One project that the ACS-CRP Dissemination and Implementation Committee will explore is the dissemination of critical elements of the operation set forth in the recently published Operative Standards for Cancer Surgery.5 How does the surgical cancer community ensure that each breast, pancreatic, colon, and lung operation follows the recommended operative steps detailed in this innovative manual? Will inclusion of each of these key practices improve cancer patient outcomes? These are the questions that the new committee intends to address.

Additionally and importantly, this group will be responsible for the dissemination of recent clinical trial results.
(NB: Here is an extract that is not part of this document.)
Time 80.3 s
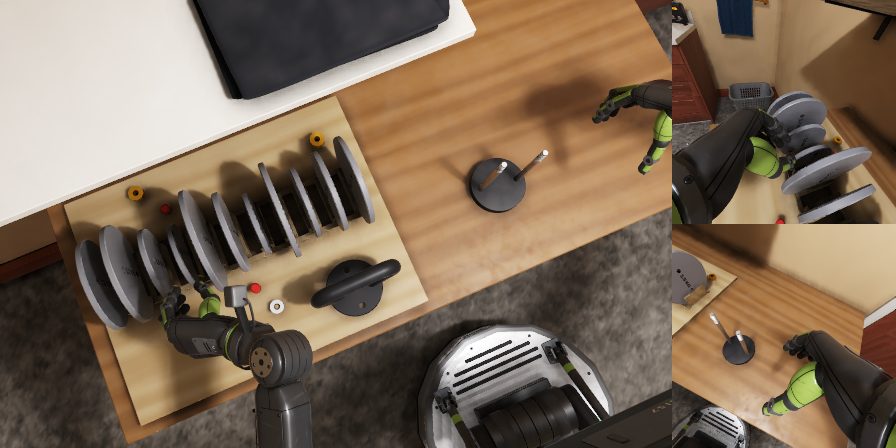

In close association with the CoC, the ACS-CRP Dissemination and Implementation Committee seeks to ensure that each of the CoC-accredited hospitals can quickly incorporate clinical trial results and implement novel processes for making certain the community that would benefit from these trial results does so in a timely manner.

This new committee welcomes input from ACS Fellows, particularly your responses to the following types of questions: What are the things that most effectively give you the confidence and tools necessary to change your clinical practice in response to results of contemporary trials? How do you “operationalize” the new paradigms you read about or hear about at national meetings? The answers to these questions and the dissemination and implementation research associated with them will help the cancer community to shorten the 17-year gap from discovery to improved patient outcomes.

For more information on this committee, contact Lee G. Wilke, MD, FACS, at wilke@surgery.wisc.edu.


  1. Balas E, Boren S. Managing Clinical Knowledge for Health Care Improvement. In: van Bemmel JH, McCray AT, eds. Yearbook of Medical Informatics. Stuttgart, Germany: Schattauer Verlagsgesellschaft; 2000:65-70.
  2. National Institutes of Health Office of Extramural Research: Grants and funding. PAR-13-055: Dissemination and Implementation Research in Health (R01). Available at: http://grants.nih.gov/grants/guide/pa-files/PAR-13-055.html. Accessed December 18, 2015.
  3. Rycroft-Malone J, Seers K, Crichton N, et al. A pragmatic cluster randomised trial evaluating three implementation interventions. Implement Sci. 2012;7:80.
  4. ACS Commission on Cancer. Available at: facs.org/quality-programs/cancer/coc/about. Accessed November 15, 2015.
  5. Nelson HD, Hunt KK (eds). Operative Standards for Cancer Surgery, Volume 1. Chicago, IL: Wolters-Kluwer; 2015.